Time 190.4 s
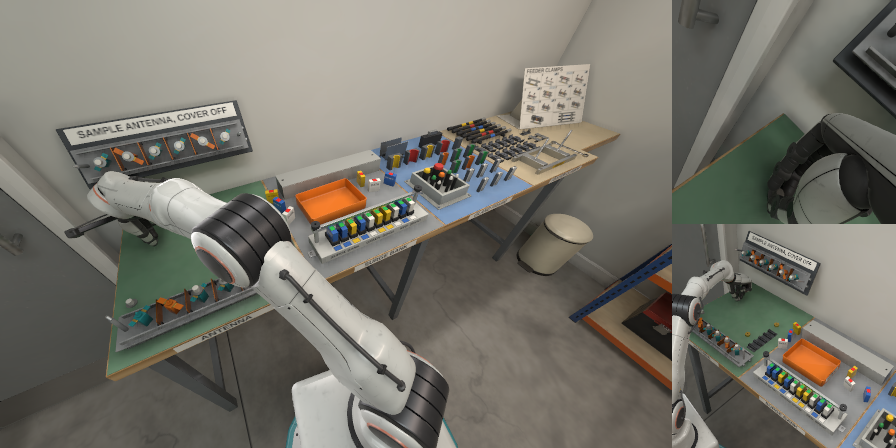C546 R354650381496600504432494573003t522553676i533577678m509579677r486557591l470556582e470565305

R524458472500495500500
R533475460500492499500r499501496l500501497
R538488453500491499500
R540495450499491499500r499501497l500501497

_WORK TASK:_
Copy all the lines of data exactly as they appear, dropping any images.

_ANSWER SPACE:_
Time 190.4 s
C546 R354650381496600504432494573003t522553676i533577678m509579677r486557591l470556582e470565305

R524458472500495500500
R533475460500492499500r499501496l500501497
R538488453500491499500
R540495450499491499500r499501497l500501497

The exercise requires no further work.